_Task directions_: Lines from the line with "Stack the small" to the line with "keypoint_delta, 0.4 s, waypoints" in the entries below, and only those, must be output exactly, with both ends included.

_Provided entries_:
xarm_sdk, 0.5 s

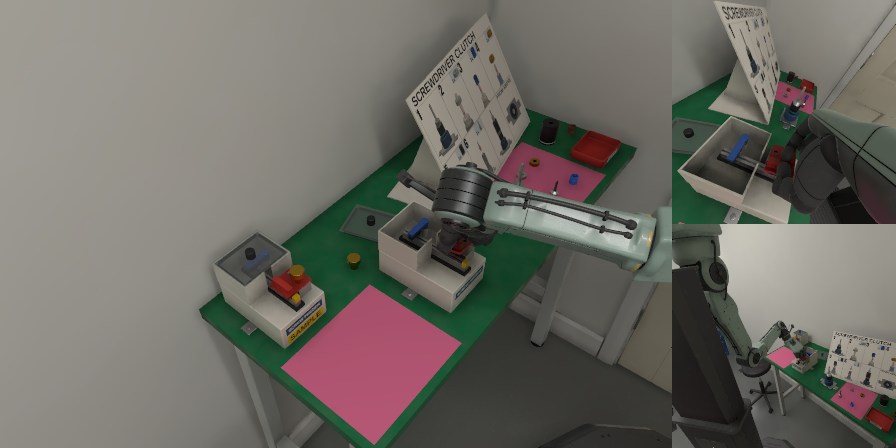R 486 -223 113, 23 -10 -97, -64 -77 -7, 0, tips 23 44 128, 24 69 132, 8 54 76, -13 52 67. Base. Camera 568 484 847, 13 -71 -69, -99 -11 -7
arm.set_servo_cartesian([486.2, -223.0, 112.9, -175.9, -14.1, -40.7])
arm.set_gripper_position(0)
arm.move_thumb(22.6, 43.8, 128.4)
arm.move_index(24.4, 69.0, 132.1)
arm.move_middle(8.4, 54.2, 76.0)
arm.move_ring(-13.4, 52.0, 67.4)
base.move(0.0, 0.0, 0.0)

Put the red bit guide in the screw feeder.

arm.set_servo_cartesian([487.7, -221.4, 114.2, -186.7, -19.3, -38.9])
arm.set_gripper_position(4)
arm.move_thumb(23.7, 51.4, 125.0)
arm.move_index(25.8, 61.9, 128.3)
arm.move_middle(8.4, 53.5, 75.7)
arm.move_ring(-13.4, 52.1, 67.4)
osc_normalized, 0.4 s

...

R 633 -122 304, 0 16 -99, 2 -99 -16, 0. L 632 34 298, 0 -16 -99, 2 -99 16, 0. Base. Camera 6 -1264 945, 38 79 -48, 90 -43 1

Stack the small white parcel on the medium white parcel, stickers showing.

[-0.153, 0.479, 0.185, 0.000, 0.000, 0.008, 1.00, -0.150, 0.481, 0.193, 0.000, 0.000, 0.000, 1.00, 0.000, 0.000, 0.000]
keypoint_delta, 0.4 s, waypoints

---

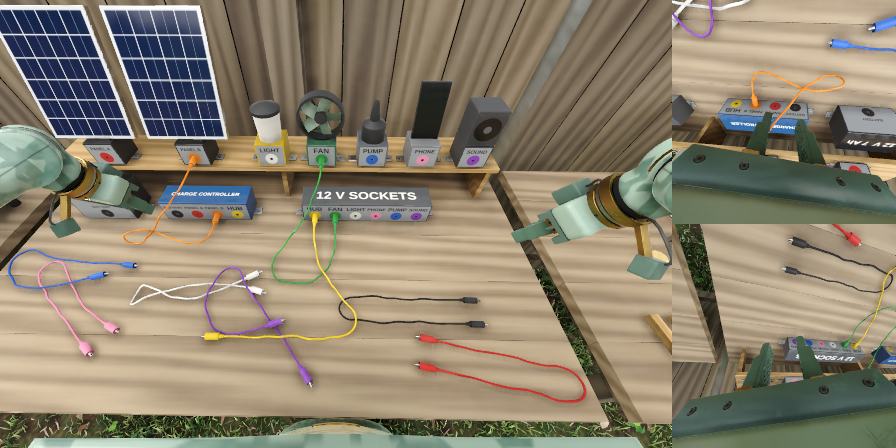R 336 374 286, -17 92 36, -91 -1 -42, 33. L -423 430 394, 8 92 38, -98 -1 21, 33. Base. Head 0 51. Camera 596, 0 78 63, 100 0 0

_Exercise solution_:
Stack the small white parcel on the medium white parcel, stickers showing.

[-0.153, 0.479, 0.185, 0.000, 0.000, 0.008, 1.00, -0.150, 0.481, 0.193, 0.000, 0.000, 0.000, 1.00, 0.000, 0.000, 0.000]
keypoint_delta, 0.4 s, waypoints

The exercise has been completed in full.